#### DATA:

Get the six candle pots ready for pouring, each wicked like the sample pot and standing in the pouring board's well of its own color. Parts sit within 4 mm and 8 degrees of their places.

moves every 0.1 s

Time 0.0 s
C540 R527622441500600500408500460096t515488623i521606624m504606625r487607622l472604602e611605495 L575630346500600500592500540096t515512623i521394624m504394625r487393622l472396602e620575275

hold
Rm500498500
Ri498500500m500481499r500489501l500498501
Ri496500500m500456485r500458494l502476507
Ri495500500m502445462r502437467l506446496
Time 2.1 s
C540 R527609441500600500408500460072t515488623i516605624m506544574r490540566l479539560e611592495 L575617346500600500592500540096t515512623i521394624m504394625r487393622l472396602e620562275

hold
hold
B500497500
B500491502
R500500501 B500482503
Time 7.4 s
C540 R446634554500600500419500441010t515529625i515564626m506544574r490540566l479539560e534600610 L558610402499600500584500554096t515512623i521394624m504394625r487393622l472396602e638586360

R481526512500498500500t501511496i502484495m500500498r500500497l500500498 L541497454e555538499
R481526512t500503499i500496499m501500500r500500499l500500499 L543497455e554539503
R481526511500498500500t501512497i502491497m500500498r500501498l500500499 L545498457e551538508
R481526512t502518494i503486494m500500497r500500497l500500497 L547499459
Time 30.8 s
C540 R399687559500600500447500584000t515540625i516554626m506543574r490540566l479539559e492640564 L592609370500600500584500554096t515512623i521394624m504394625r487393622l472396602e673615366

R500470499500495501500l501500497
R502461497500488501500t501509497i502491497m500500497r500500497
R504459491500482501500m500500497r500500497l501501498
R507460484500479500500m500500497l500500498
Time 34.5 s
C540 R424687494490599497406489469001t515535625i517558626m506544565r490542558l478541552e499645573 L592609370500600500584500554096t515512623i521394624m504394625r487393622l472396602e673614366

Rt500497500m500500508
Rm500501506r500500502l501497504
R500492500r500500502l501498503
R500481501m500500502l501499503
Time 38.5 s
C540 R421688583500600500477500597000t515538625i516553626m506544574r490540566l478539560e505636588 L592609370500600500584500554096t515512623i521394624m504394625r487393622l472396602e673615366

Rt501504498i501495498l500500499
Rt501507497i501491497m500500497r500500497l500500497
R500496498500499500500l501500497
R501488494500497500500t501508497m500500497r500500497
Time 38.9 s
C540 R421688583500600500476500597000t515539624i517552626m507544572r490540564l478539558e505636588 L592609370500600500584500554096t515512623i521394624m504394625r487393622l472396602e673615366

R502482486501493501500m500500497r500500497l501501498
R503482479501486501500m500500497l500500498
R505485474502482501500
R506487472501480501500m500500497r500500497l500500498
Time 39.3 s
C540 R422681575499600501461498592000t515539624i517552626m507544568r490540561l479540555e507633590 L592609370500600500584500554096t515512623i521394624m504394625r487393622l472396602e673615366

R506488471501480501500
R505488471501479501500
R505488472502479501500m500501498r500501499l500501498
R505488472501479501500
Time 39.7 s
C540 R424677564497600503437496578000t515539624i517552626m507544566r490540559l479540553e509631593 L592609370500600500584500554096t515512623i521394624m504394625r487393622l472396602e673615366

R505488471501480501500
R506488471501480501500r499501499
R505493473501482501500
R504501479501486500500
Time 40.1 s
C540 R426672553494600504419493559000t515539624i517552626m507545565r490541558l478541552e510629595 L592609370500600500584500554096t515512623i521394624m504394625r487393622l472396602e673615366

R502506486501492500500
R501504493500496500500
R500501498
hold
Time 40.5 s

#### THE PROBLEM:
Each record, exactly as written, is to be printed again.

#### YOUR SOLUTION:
Get the six candle pots ready for pouring, each wicked like the sample pot and standing in the pouring board's well of its own color. Parts sit within 4 mm and 8 degrees of their places.

moves every 0.1 s

Time 0.0 s
C540 R527622441500600500408500460096t515488623i521606624m504606625r487607622l472604602e611605495 L575630346500600500592500540096t515512623i521394624m504394625r487393622l472396602e620575275

hold
Rm500498500
Ri498500500m500481499r500489501l500498501
Ri496500500m500456485r500458494l502476507
Ri495500500m502445462r502437467l506446496
Time 2.1 s
C540 R527609441500600500408500460072t515488623i516605624m506544574r490540566l479539560e611592495 L575617346500600500592500540096t515512623i521394624m504394625r487393622l472396602e620562275

hold
hold
B500497500
B500491502
R500500501 B500482503
Time 7.4 s
C540 R446634554500600500419500441010t515529625i515564626m506544574r490540566l479539560e534600610 L558610402499600500584500554096t515512623i521394624m504394625r487393622l472396602e638586360

R481526512500498500500t501511496i502484495m500500498r500500497l500500498 L541497454e555538499
R481526512t500503499i500496499m501500500r500500499l500500499 L543497455e554539503
R481526511500498500500t501512497i502491497m500500498r500501498l500500499 L545498457e551538508
R481526512t502518494i503486494m500500497r500500497l500500497 L547499459
Time 30.8 s
C540 R399687559500600500447500584000t515540625i516554626m506543574r490540566l479539559e492640564 L592609370500600500584500554096t515512623i521394624m504394625r487393622l472396602e673615366

R500470499500495501500l501500497
R502461497500488501500t501509497i502491497m500500497r500500497
R504459491500482501500m500500497r500500497l501501498
R507460484500479500500m500500497l500500498
Time 34.5 s
C540 R424687494490599497406489469001t515535625i517558626m506544565r490542558l478541552e499645573 L592609370500600500584500554096t515512623i521394624m504394625r487393622l472396602e673614366

Rt500497500m500500508
Rm500501506r500500502l501497504
R500492500r500500502l501498503
R500481501m500500502l501499503
Time 38.5 s
C540 R421688583500600500477500597000t515538625i516553626m506544574r490540566l478539560e505636588 L592609370500600500584500554096t515512623i521394624m504394625r487393622l472396602e673615366

Rt501504498i501495498l500500499
Rt501507497i501491497m500500497r500500497l500500497
R500496498500499500500l501500497
R501488494500497500500t501508497m500500497r500500497
Time 38.9 s
C540 R421688583500600500476500597000t515539624i517552626m507544572r490540564l478539558e505636588 L592609370500600500584500554096t515512623i521394624m504394625r487393622l472396602e673615366

R502482486501493501500m500500497r500500497l501501498
R503482479501486501500m500500497l500500498
R505485474502482501500
R506487472501480501500m500500497r500500497l500500498
Time 39.3 s
C540 R422681575499600501461498592000t515539624i517552626m507544568r490540561l479540555e507633590 L592609370500600500584500554096t515512623i521394624m504394625r487393622l472396602e673615366

R506488471501480501500
R505488471501479501500
R505488472502479501500m500501498r500501499l500501498
R505488472501479501500
Time 39.7 s
C540 R424677564497600503437496578000t515539624i517552626m507544566r490540559l479540553e509631593 L592609370500600500584500554096t515512623i521394624m504394625r487393622l472396602e673615366

R505488471501480501500
R506488471501480501500r499501499
R505493473501482501500
R504501479501486500500
Time 40.1 s
C540 R426672553494600504419493559000t515539624i517552626m507545565r490541558l478541552e510629595 L592609370500600500584500554096t515512623i521394624m504394625r487393622l472396602e673615366

R502506486501492500500
R501504493500496500500
R500501498
hold
Time 40.5 s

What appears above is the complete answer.